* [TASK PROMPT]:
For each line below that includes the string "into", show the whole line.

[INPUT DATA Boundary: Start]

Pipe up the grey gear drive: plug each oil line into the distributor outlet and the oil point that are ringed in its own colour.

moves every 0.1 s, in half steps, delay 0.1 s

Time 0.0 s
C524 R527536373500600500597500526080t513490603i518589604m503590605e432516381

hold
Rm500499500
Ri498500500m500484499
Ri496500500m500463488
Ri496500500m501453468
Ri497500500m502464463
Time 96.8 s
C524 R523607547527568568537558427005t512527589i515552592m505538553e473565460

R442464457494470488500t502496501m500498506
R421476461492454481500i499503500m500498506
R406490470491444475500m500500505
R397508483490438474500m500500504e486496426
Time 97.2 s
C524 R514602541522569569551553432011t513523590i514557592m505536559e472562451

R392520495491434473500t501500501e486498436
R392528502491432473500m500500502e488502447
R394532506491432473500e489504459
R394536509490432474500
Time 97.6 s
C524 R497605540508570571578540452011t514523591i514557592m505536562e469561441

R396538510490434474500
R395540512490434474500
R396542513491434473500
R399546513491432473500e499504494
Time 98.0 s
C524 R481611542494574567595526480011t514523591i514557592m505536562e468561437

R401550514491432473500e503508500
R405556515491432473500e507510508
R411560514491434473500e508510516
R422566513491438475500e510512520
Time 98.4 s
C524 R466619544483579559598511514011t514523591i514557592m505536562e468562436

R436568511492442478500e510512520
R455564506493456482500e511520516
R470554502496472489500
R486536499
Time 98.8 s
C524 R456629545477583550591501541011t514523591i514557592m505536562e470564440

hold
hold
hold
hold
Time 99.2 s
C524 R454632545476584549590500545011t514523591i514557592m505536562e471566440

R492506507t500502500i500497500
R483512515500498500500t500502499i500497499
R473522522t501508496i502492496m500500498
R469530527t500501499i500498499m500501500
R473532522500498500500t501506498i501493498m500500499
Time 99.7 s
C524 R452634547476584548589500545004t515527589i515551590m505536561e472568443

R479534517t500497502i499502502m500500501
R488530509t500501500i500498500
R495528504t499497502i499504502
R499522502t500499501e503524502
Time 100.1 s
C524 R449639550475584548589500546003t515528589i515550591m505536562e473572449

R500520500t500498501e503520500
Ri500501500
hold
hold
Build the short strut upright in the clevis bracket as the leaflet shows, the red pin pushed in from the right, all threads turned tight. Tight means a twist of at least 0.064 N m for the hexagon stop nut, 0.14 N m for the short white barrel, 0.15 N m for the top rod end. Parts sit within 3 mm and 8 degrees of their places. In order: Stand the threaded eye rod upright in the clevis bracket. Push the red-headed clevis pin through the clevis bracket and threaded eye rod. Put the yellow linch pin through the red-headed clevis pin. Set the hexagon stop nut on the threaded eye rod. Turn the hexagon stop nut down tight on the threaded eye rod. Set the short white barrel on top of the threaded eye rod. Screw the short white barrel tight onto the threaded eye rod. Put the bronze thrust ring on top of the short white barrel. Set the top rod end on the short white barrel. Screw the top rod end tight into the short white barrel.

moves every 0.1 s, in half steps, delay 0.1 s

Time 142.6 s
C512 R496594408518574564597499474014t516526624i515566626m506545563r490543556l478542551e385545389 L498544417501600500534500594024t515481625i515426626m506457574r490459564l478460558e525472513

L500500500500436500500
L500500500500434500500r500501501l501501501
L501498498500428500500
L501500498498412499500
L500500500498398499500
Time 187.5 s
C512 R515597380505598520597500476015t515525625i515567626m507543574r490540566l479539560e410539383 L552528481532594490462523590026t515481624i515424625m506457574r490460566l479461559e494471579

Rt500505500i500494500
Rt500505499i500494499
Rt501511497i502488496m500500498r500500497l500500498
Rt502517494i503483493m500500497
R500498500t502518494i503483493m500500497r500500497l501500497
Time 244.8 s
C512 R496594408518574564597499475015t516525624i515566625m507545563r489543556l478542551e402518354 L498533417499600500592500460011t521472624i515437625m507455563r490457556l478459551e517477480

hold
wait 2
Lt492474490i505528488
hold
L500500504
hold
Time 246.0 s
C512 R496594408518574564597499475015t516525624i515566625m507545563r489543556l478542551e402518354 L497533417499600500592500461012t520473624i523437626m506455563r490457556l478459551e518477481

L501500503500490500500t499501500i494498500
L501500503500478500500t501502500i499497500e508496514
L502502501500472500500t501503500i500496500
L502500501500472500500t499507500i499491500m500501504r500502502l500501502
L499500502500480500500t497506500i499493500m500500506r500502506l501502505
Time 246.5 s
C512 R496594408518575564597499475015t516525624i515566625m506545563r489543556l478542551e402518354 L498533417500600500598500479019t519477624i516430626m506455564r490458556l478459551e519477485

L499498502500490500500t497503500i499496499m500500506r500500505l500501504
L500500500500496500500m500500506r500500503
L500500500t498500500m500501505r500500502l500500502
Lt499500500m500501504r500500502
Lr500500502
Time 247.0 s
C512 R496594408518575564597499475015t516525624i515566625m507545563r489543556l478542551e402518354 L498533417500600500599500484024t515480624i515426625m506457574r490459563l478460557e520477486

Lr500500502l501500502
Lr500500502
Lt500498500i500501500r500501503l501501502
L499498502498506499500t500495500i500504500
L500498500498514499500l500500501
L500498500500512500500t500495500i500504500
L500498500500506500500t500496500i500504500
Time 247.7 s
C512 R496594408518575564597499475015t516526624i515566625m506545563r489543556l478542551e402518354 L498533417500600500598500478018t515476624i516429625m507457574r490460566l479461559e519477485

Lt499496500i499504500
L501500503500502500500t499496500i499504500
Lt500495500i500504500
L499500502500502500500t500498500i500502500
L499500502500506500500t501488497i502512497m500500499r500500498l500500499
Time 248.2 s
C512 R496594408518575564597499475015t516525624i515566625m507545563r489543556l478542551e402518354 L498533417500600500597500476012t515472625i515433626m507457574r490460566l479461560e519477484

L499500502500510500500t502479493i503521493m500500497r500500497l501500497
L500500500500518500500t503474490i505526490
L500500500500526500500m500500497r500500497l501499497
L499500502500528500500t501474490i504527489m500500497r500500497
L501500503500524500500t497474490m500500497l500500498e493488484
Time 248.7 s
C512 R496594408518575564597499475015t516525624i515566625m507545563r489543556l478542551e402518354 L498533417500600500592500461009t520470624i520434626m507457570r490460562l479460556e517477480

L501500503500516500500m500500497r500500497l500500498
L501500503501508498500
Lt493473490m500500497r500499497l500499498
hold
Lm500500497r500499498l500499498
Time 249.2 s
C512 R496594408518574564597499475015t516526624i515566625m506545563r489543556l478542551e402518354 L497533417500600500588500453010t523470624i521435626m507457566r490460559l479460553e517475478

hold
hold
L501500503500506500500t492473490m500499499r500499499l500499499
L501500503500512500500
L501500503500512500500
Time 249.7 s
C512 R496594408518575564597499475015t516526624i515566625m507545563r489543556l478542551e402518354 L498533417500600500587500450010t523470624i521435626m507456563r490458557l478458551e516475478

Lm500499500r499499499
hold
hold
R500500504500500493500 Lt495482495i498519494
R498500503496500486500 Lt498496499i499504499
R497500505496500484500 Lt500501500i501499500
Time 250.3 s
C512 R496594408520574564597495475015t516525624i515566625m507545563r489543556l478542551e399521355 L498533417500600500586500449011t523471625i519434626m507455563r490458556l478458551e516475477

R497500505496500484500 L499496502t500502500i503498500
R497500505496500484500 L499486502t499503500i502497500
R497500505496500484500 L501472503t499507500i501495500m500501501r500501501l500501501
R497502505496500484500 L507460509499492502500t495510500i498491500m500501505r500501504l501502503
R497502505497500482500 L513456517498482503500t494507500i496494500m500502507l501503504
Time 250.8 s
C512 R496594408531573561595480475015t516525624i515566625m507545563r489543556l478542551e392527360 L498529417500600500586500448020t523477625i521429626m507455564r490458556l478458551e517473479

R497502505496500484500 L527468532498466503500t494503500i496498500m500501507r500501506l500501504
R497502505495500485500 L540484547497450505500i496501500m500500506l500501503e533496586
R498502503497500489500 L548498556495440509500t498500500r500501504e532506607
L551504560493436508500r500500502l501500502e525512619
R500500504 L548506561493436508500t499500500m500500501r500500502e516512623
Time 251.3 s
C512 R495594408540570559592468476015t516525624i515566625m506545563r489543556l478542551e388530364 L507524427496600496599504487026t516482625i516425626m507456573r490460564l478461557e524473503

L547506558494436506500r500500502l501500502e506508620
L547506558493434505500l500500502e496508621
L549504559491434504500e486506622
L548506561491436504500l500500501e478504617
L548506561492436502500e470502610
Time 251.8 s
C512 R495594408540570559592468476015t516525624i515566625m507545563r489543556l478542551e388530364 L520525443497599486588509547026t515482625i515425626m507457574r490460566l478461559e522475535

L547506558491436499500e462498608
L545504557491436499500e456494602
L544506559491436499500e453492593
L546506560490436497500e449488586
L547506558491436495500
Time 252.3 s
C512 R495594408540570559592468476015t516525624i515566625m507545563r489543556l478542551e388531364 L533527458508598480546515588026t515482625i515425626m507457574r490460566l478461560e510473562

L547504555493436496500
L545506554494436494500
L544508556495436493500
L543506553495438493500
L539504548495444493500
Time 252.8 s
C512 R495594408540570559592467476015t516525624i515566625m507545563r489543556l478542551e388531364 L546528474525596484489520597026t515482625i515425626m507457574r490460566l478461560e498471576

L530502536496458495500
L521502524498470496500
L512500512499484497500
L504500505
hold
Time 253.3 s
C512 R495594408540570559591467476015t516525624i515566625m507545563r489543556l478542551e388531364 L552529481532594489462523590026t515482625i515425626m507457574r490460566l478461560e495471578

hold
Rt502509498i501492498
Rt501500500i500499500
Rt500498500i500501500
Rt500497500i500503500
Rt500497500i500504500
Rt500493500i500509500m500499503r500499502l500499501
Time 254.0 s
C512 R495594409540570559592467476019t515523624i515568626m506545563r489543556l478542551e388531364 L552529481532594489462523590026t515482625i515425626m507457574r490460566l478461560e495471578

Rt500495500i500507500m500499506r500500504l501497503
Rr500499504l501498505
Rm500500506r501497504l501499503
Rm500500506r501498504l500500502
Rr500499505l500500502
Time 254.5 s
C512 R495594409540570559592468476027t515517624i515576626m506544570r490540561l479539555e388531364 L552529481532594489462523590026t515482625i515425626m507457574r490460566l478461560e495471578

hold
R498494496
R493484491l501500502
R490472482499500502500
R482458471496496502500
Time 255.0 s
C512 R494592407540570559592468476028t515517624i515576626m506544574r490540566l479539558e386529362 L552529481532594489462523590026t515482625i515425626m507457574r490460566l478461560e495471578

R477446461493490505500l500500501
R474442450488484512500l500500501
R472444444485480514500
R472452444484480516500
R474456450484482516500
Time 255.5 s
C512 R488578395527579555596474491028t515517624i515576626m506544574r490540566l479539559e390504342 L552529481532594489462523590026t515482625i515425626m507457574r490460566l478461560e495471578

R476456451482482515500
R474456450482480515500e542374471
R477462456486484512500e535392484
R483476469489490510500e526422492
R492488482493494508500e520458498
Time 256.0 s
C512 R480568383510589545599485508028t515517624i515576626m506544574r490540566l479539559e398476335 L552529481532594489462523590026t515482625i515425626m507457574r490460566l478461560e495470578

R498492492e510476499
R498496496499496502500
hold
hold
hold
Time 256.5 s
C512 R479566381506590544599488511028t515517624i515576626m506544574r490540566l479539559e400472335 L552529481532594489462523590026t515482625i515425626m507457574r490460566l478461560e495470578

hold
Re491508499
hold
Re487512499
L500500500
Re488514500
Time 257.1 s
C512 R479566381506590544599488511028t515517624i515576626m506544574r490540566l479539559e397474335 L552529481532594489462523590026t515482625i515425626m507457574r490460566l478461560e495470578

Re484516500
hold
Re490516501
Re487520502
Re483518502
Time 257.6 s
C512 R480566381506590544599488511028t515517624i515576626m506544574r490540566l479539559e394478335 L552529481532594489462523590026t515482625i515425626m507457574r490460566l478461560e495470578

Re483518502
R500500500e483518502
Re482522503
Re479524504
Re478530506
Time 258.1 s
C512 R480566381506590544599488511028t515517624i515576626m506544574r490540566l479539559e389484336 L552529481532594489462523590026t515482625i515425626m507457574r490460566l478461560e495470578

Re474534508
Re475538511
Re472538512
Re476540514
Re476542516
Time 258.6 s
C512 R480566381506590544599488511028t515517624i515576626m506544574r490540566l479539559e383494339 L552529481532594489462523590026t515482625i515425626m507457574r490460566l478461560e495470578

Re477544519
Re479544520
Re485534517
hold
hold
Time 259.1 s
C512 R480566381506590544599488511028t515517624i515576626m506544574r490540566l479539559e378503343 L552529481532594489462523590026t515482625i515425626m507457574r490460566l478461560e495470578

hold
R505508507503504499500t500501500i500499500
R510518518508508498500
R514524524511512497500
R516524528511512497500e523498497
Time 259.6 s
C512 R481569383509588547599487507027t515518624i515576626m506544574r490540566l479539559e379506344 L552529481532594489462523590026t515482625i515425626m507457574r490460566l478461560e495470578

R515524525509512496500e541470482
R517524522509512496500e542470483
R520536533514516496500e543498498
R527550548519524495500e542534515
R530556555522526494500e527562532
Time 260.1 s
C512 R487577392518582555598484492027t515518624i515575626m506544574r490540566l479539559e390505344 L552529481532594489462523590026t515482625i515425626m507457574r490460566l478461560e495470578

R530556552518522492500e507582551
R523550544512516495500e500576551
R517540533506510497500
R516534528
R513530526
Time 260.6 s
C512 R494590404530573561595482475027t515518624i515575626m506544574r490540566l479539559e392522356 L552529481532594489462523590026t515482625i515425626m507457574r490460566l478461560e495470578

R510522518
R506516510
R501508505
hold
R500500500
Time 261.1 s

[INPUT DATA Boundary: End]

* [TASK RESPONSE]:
Pipe up the grey gear drive: plug each oil line into the distributor outlet and the oil point that are ringed in its own colour.
Build the short strut upright in the clevis bracket as the leaflet shows, the red pin pushed in from the right, all threads turned tight. Tight means a twist of at least 0.064 N m for the hexagon stop nut, 0.14 N m for the short white barrel, 0.15 N m for the top rod end. Parts sit within 3 mm and 8 degrees of their places. In order: Stand the threaded eye rod upright in the clevis bracket. Push the red-headed clevis pin through the clevis bracket and threaded eye rod. Put the yellow linch pin through the red-headed clevis pin. Set the hexagon stop nut on the threaded eye rod. Turn the hexagon stop nut down tight on the threaded eye rod. Set the short white barrel on top of the threaded eye rod. Screw the short white barrel tight onto the threaded eye rod. Put the bronze thrust ring on top of the short white barrel. Set the top rod end on the short white barrel. Screw the top rod end tight into the short white barrel.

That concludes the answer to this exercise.